Adam took her wrist to stop her movements. “Kate.”
She looked up at him then and couldn’t help but speak to him with the honesty she had with him in high school. To a point. “I need some time. I need to figure out how to move on without leaning on you. You need to move on. Fix your company, teach your class, meet some … other people.” She felt the tears prick and refused to let them fall. “You can’t be here all the time, taking care of me, waiting for me. It’s like when we were in college—I need to figure this out on my own.”
He let go of her wrist and sighed. “If that’s really what you want, Kate.”
“It is.” She was relieved and sad at the same time. How Adam instilled such contradictory feelings within her, she couldn’t imagine. “I’m grateful that we’re friends, that we had some … time … together—”

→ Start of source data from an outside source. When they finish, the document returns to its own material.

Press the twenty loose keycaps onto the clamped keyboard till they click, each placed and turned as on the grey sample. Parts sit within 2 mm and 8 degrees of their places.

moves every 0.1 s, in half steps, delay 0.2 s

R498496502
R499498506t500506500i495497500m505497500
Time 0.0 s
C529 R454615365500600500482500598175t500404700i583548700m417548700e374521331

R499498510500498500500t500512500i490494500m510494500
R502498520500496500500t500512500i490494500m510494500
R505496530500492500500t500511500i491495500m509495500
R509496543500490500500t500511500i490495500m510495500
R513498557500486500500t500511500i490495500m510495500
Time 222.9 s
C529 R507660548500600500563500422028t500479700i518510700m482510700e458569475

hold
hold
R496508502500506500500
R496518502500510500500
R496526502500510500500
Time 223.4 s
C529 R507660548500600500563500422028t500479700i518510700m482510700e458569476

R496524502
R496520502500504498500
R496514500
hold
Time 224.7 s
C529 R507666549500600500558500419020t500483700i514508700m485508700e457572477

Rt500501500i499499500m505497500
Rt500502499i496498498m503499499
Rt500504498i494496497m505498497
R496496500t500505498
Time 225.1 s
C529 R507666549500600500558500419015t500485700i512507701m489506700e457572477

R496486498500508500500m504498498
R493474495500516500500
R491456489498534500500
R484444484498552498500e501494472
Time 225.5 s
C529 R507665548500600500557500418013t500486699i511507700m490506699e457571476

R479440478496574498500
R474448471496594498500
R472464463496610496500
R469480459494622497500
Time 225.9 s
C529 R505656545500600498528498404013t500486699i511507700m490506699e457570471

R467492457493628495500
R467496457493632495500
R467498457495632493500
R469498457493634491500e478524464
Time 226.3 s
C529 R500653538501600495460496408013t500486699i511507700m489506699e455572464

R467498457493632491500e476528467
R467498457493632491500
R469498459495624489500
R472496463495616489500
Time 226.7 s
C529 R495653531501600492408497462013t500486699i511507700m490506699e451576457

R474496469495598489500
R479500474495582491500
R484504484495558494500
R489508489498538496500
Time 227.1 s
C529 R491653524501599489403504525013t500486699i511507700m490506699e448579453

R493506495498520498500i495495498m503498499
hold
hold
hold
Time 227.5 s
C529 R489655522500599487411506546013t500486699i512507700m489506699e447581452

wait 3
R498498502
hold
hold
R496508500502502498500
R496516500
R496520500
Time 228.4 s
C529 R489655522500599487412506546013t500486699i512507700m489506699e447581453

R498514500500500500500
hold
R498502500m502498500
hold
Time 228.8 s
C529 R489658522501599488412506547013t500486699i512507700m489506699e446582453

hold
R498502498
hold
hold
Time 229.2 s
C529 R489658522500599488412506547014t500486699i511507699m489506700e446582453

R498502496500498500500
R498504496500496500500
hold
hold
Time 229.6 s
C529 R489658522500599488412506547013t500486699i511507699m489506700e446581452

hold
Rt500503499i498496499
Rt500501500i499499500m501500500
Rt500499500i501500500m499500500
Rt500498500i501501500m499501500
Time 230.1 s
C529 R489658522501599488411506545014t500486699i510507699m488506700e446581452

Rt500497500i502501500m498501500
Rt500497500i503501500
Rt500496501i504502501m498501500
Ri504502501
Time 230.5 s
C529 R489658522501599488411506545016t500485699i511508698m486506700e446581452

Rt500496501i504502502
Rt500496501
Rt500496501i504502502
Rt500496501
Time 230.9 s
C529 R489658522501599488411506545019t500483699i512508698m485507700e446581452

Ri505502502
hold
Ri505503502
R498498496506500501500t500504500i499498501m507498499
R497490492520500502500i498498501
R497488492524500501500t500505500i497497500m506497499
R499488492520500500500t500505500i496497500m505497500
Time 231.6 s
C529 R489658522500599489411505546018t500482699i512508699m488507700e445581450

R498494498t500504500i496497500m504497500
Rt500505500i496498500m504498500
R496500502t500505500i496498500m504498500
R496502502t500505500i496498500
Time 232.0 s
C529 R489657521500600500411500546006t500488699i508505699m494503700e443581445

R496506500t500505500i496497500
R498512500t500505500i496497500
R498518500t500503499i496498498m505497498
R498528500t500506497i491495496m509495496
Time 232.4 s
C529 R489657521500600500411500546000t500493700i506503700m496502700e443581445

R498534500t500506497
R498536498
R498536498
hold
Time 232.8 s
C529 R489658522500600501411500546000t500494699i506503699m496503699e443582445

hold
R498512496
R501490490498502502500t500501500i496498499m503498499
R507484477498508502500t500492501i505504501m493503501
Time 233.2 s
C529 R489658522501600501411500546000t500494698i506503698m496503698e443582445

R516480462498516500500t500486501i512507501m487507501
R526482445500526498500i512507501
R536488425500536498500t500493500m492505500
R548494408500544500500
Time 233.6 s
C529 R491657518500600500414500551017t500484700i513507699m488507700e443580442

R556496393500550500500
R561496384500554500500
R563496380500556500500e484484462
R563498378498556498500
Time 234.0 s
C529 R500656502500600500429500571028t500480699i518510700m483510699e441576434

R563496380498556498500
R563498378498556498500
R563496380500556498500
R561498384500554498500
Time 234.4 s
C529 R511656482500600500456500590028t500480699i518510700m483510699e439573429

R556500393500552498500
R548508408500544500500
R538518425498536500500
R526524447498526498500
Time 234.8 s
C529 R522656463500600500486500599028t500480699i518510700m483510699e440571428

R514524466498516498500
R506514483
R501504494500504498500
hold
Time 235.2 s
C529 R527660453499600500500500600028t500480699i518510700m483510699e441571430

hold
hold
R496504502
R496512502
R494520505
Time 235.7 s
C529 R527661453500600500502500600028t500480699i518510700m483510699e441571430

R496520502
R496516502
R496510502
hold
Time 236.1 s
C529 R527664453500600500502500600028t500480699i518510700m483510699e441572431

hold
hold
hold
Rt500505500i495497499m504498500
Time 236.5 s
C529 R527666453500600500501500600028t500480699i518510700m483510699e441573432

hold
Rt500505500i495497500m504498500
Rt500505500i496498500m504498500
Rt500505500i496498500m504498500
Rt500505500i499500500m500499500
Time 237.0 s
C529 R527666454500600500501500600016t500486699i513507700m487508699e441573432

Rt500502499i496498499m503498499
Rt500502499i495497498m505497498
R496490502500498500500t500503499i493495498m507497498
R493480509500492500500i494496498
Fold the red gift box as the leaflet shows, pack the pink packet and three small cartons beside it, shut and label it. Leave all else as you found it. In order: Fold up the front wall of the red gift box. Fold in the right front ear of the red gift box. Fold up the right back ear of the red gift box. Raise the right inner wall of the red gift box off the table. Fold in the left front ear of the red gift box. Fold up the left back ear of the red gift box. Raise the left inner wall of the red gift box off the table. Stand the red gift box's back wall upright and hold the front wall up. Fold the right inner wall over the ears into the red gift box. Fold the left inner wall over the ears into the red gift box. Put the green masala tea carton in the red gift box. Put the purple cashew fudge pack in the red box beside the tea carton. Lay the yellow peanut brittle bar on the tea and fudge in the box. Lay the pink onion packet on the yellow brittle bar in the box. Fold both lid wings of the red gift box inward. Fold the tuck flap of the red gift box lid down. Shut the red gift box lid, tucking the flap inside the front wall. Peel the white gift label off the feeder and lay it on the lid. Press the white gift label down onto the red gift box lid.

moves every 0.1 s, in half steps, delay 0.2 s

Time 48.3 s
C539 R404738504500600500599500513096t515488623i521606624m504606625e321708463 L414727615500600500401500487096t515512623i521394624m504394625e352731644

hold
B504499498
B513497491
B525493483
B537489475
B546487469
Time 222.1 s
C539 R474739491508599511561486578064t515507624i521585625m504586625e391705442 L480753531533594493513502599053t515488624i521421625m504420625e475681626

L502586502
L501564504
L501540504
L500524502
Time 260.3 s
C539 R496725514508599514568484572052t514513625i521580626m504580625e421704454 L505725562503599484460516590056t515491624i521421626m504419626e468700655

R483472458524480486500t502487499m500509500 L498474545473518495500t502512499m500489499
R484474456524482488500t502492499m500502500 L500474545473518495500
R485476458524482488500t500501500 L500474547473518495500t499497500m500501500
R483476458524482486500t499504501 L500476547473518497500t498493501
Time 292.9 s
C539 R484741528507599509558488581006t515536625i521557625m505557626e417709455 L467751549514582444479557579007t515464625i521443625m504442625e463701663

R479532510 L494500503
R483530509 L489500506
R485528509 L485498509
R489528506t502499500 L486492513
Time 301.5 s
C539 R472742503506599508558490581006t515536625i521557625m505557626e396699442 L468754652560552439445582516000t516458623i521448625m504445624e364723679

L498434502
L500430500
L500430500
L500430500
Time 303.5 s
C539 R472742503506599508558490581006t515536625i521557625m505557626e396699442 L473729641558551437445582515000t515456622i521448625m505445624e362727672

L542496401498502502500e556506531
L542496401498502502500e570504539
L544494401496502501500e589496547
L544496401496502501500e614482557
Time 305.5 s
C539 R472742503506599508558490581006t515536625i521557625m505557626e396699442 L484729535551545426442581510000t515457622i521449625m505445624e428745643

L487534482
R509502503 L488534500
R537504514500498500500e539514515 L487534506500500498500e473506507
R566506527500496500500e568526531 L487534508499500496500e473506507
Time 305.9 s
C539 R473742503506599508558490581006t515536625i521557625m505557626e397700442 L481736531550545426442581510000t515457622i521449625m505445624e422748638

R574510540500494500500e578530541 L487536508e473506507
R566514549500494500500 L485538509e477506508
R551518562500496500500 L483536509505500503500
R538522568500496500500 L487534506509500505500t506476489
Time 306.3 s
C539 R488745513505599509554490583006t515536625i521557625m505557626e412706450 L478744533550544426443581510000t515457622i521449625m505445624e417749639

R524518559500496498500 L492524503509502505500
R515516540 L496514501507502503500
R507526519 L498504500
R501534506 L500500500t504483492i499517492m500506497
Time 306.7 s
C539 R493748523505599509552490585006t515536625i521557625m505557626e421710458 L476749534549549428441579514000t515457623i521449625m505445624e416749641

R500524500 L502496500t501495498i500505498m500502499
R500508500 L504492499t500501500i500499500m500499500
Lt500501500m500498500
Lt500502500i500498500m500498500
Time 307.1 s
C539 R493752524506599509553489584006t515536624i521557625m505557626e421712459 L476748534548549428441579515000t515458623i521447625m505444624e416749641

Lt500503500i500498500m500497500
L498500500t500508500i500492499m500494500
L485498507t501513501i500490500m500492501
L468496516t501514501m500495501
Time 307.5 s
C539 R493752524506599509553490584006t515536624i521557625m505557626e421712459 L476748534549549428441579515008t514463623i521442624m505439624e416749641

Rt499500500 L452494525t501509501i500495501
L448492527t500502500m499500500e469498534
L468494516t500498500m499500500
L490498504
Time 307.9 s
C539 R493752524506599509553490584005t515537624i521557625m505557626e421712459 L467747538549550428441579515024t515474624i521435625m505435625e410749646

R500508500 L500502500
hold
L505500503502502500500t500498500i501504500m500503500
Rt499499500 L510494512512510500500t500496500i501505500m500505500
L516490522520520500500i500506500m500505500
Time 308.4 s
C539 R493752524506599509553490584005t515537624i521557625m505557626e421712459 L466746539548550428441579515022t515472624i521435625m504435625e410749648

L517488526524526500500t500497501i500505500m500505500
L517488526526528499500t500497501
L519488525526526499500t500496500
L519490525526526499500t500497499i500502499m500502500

“Grateful?” If it had been anyone by Adam, Kate would have felt like a complete idiot. But he just cocked a brow and pulled a half smile. “You’re really bad at this breakup thing, aren’t you?”
They both chuckled sadly. “You need to go back to California, Adam. Maybe not to Palo Alto, but back to the Bay Area where your friends are.”
It was an easier goodbye when Kate knew she had to get to the office. She sat upright in a lounge chair outside her boss’s door as his assistant arrived for the day. The older woman just shook her head at Kate and didn’t say a word. Nor did her boss say a word or even look her way as he strode right by her on his way to his desk. Kate waited a few beats, heard him hang his coat and clear this throat, as if just wanting to make her squirm for a little longer. She wouldn’t give him the satisfaction. She smiled at his assistant, who silently shook her head again.
“Get in here!” finally came the bellow.
Kate rose slowly, smoothed her skirt, and strode lightly into his office. Her boss stared at her from behind his desk, a vein bulging prominently from his forehead.